Let me trace, however, something of the history of that other dispute which, after it had raged for centuries, Pius IX. undertook to settle: the question about the Immaculate Conception of the Virgin Mary. In a future Lecture, either this Term or the next, I mean to give you an explanation of this doctrine, which will make you acquainted with some of the most thorny speculations of scholastic theology. What I am at present concerned with is only the history of the doctrine, taken as a specimen history of a dispute within the Church of Rome. The history of a dispute is the best evidence as to what authority for settling disputes the disputants believe in.
When I speak of authority for settling disputes, it is well to remind you of a little ambiguity about this word authority. We might mean the authority of superior knowledge, or merely of official position. Any judge may have authority to decide a question of law, in the sense that his decision will bind the parties, and that they must submit to it but there are some judges who, on account of their knowledge and ability, rank as legal authorities, and have set precedents from which their successors differ with reluctance while, in this sense of the word, other judges are of no authority at all. Now everyone will grant to the Pope the authority of official position. He has power to declare the doctrine of his Church, to depose any ecclesiastic who rejects his decision, or even to excommunicate any lay person who opposes himself to it. But we might say as much for the Synod of the Church of Ireland. It, too, can declare the doctrine of that Church, and can make the acceptance of that doctrine a condition of clerical or lay communion. But now there is this difference between these two kinds of authority, that the interference of the authority of confessed superior knowledge is welcomed and willingly submitted to, while it is often just the reverse with the other kind of authority. If two of you were disputing on a subject of which you had little knowledge suppose, for instance, that you knew nothing of anatomy, and that you had a difference of opinion how many ribs a man has if a skilled anatomist were present, you would dispute no longer, but ask him and then the dispute would be at an end. There has been long and warm controversy as to the authorship of the letters of Junius. Suppose a sealed volume were discovered, to which the author had committed his secret, people would not refuse to break the seal because they had misgivings whether their own theory were the true one. All parties would say, let us know the truth and when the truth was known the controversy would be at an end.

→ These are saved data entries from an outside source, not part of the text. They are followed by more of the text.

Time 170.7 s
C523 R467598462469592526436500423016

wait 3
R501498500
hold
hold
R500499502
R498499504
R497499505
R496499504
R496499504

It is quite the reverse when the interference is on the part of the authority, not of knowledge, but of official position. Then those who are likely to get the worst deprecate interference ; they threaten not to submit to the decision, and the fear of such a refusal of submission is apt to inspire great caution in the authority whose interference might be solicited. If it were proposed that the General Synod should make a new decision of doctrine condemning the views now held by some members of the Church, I can tell from experience what would be likely to occur. Those who felt themselves to be in a minority would struggle that the Synod should abstain from making any decision on the question ; they would threaten to leave the Church if their views were condemned ; and then a number of cautious moderate men, thinking the evils of a schism greater than those of the toleration of opinions from which they themselves dissented, would join the minority in preventing any decision from being pronounced.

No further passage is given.